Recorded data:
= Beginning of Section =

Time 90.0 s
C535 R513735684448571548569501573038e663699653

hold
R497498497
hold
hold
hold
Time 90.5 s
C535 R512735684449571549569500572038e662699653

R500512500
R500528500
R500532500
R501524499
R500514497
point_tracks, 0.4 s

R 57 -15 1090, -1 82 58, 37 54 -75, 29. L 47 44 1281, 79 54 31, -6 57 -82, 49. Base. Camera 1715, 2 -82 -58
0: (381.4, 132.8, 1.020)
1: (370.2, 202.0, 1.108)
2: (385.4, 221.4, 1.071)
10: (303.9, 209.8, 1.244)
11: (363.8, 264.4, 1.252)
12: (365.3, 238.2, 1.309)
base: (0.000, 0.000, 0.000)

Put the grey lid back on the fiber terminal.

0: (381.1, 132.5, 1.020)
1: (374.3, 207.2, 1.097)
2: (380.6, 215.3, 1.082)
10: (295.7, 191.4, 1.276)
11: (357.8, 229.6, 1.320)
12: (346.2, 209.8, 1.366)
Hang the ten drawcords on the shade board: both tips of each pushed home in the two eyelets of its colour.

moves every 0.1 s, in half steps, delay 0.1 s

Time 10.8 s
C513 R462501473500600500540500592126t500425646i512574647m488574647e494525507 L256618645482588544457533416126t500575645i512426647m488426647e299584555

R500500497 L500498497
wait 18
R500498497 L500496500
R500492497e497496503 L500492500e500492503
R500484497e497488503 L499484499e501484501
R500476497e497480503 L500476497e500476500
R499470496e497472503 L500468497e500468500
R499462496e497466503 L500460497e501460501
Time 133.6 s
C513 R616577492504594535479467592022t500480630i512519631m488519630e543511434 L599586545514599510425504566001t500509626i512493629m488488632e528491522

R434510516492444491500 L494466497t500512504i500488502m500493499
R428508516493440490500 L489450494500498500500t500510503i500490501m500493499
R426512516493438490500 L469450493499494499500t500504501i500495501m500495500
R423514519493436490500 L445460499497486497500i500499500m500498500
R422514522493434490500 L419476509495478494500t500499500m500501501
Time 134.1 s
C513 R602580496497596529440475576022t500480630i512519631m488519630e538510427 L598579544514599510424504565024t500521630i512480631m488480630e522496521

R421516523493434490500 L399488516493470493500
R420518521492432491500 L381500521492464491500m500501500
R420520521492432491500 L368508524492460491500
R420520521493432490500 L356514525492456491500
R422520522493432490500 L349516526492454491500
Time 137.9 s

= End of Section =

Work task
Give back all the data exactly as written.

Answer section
Time 90.0 s
C535 R513735684448571548569501573038e663699653

hold
R497498497
hold
hold
hold
Time 90.5 s
C535 R512735684449571549569500572038e662699653

R500512500
R500528500
R500532500
R501524499
R500514497
point_tracks, 0.4 s

R 57 -15 1090, -1 82 58, 37 54 -75, 29. L 47 44 1281, 79 54 31, -6 57 -82, 49. Base. Camera 1715, 2 -82 -58
0: (381.4, 132.8, 1.020)
1: (370.2, 202.0, 1.108)
2: (385.4, 221.4, 1.071)
10: (303.9, 209.8, 1.244)
11: (363.8, 264.4, 1.252)
12: (365.3, 238.2, 1.309)
base: (0.000, 0.000, 0.000)

Put the grey lid back on the fiber terminal.

0: (381.1, 132.5, 1.020)
1: (374.3, 207.2, 1.097)
2: (380.6, 215.3, 1.082)
10: (295.7, 191.4, 1.276)
11: (357.8, 229.6, 1.320)
12: (346.2, 209.8, 1.366)
Hang the ten drawcords on the shade board: both tips of each pushed home in the two eyelets of its colour.

moves every 0.1 s, in half steps, delay 0.1 s

Time 10.8 s
C513 R462501473500600500540500592126t500425646i512574647m488574647e494525507 L256618645482588544457533416126t500575645i512426647m488426647e299584555

R500500497 L500498497
wait 18
R500498497 L500496500
R500492497e497496503 L500492500e500492503
R500484497e497488503 L499484499e501484501
R500476497e497480503 L500476497e500476500
R499470496e497472503 L500468497e500468500
R499462496e497466503 L500460497e501460501
Time 133.6 s
C513 R616577492504594535479467592022t500480630i512519631m488519630e543511434 L599586545514599510425504566001t500509626i512493629m488488632e528491522

R434510516492444491500 L494466497t500512504i500488502m500493499
R428508516493440490500 L489450494500498500500t500510503i500490501m500493499
R426512516493438490500 L469450493499494499500t500504501i500495501m500495500
R423514519493436490500 L445460499497486497500i500499500m500498500
R422514522493434490500 L419476509495478494500t500499500m500501501
Time 134.1 s
C513 R602580496497596529440475576022t500480630i512519631m488519630e538510427 L598579544514599510424504565024t500521630i512480631m488480630e522496521

R421516523493434490500 L399488516493470493500
R420518521492432491500 L381500521492464491500m500501500
R420520521492432491500 L368508524492460491500
R420520521493432490500 L356514525492456491500
R422520522493432490500 L349516526492454491500
Time 137.9 s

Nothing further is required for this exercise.